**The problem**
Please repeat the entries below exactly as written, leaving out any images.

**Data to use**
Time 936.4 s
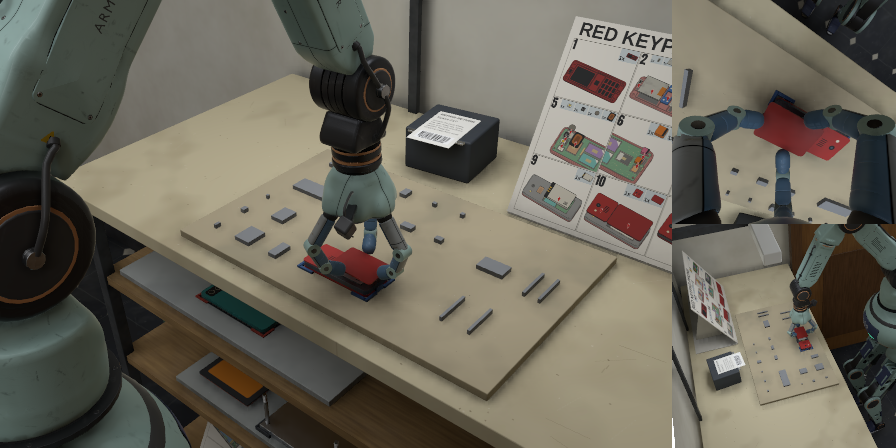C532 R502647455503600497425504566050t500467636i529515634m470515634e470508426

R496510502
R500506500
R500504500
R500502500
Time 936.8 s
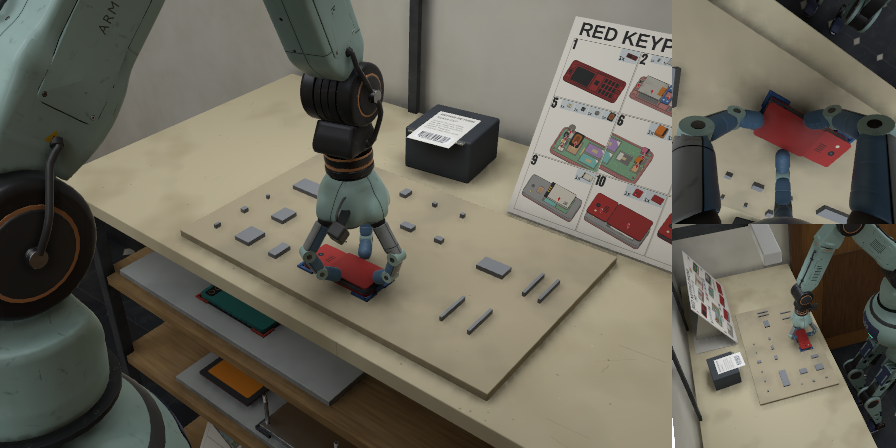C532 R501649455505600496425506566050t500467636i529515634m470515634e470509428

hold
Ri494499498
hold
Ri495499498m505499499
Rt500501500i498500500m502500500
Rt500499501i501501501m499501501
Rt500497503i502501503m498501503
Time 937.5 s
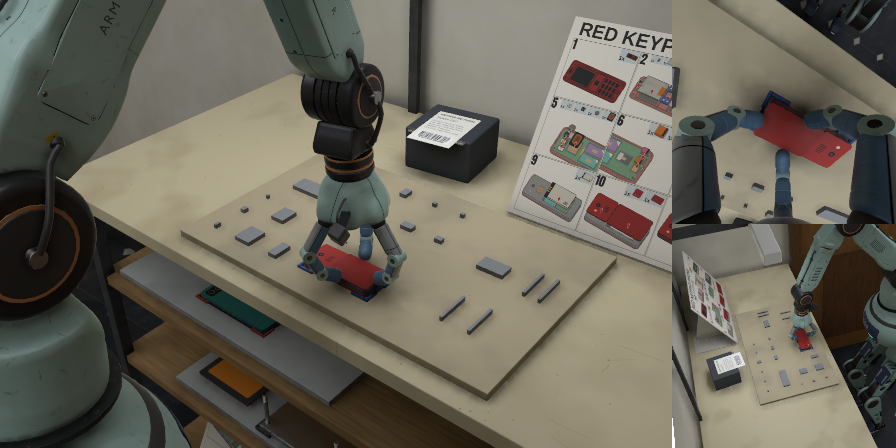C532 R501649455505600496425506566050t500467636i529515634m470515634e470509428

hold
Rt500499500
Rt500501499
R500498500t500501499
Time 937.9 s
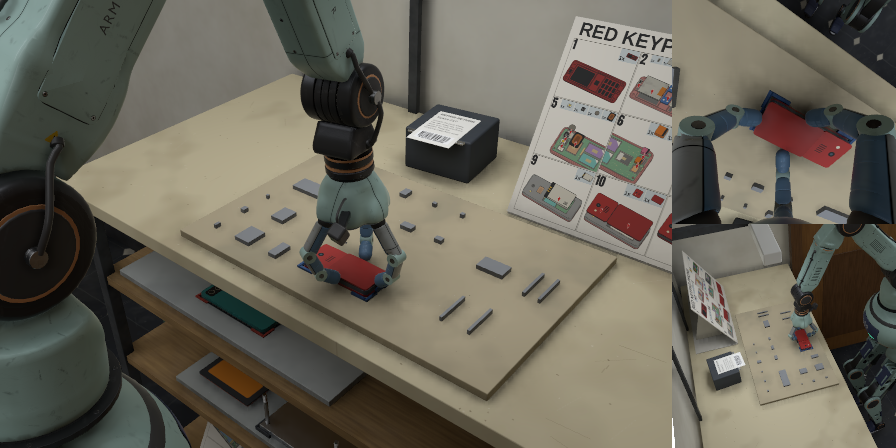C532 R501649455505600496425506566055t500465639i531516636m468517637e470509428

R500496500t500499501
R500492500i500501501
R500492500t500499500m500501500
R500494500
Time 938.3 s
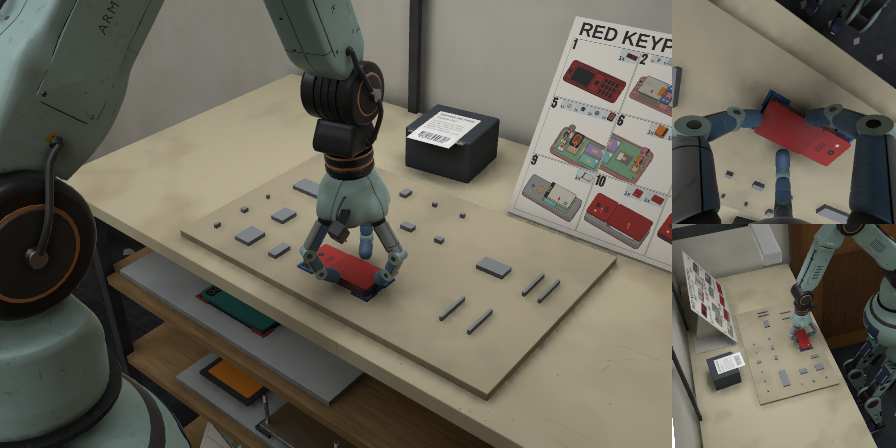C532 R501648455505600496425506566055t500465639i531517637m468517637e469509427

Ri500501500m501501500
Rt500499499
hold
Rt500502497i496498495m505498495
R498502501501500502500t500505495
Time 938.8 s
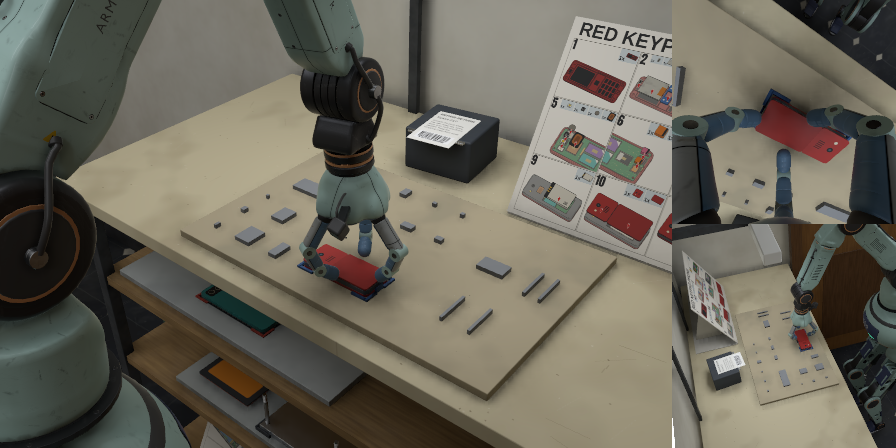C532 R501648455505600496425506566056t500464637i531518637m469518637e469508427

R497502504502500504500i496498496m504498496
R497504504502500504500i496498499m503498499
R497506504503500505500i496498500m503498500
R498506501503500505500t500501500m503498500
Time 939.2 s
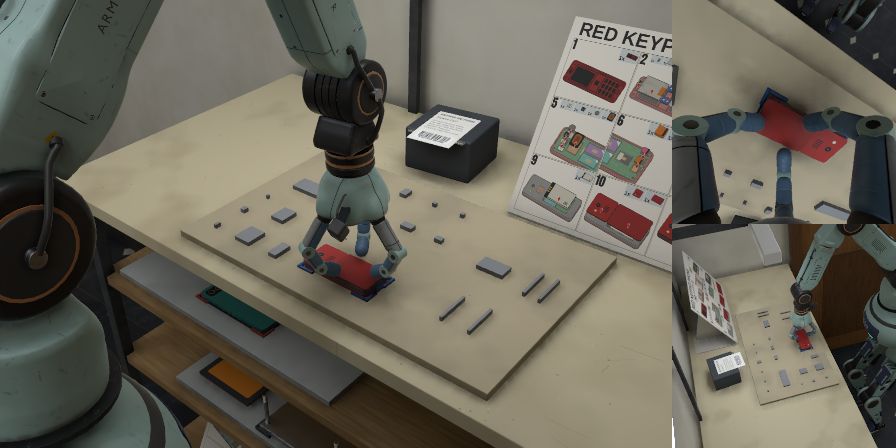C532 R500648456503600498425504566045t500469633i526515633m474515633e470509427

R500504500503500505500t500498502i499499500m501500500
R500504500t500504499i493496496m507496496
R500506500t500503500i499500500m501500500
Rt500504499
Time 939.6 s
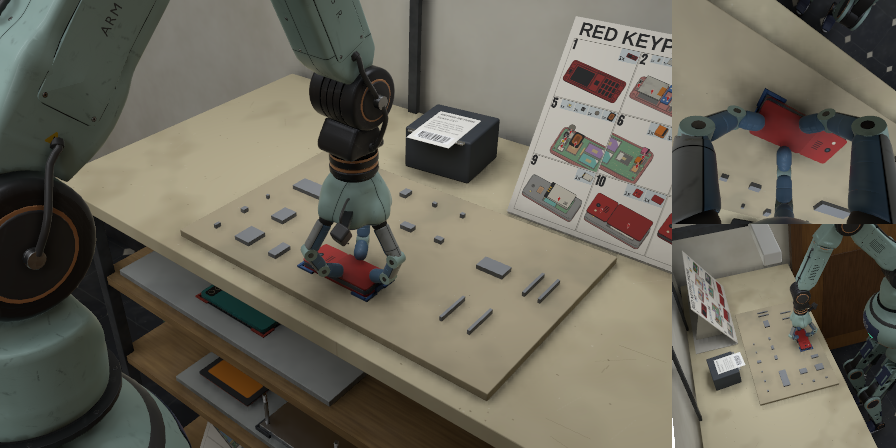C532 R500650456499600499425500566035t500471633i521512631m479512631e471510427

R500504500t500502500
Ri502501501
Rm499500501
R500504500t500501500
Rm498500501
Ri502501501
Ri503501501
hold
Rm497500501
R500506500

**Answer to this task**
Time 936.4 s
C532 R502647455503600497425504566050t500467636i529515634m470515634e470508426

R496510502
R500506500
R500504500
R500502500
Time 936.8 s
C532 R501649455505600496425506566050t500467636i529515634m470515634e470509428

hold
Ri494499498
hold
Ri495499498m505499499
Rt500501500i498500500m502500500
Rt500499501i501501501m499501501
Rt500497503i502501503m498501503
Time 937.5 s
C532 R501649455505600496425506566050t500467636i529515634m470515634e470509428

hold
Rt500499500
Rt500501499
R500498500t500501499
Time 937.9 s
C532 R501649455505600496425506566055t500465639i531516636m468517637e470509428

R500496500t500499501
R500492500i500501501
R500492500t500499500m500501500
R500494500
Time 938.3 s
C532 R501648455505600496425506566055t500465639i531517637m468517637e469509427

Ri500501500m501501500
Rt500499499
hold
Rt500502497i496498495m505498495
R498502501501500502500t500505495
Time 938.8 s
C532 R501648455505600496425506566056t500464637i531518637m469518637e469508427

R497502504502500504500i496498496m504498496
R497504504502500504500i496498499m503498499
R497506504503500505500i496498500m503498500
R498506501503500505500t500501500m503498500
Time 939.2 s
C532 R500648456503600498425504566045t500469633i526515633m474515633e470509427

R500504500503500505500t500498502i499499500m501500500
R500504500t500504499i493496496m507496496
R500506500t500503500i499500500m501500500
Rt500504499
Time 939.6 s
C532 R500650456499600499425500566035t500471633i521512631m479512631e471510427

R500504500t500502500
Ri502501501
Rm499500501
R500504500t500501500
Rm498500501
Ri502501501
Ri503501501
hold
Rm497500501
R500506500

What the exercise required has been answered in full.